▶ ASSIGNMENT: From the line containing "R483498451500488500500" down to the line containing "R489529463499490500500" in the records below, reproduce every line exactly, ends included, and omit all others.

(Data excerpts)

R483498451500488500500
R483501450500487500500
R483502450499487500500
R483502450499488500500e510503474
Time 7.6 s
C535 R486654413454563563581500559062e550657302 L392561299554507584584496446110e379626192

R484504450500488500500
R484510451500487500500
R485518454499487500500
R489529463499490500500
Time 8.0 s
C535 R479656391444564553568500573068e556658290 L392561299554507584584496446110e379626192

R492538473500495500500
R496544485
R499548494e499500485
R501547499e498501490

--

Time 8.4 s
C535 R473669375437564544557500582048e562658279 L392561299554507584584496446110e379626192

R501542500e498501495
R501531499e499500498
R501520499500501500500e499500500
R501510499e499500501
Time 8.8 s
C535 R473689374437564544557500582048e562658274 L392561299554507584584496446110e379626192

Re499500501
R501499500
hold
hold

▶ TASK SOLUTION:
R483498451500488500500
R483501450500487500500
R483502450499487500500
R483502450499488500500e510503474
Time 7.6 s
C535 R486654413454563563581500559062e550657302 L392561299554507584584496446110e379626192

R484504450500488500500
R484510451500487500500
R485518454499487500500
R489529463499490500500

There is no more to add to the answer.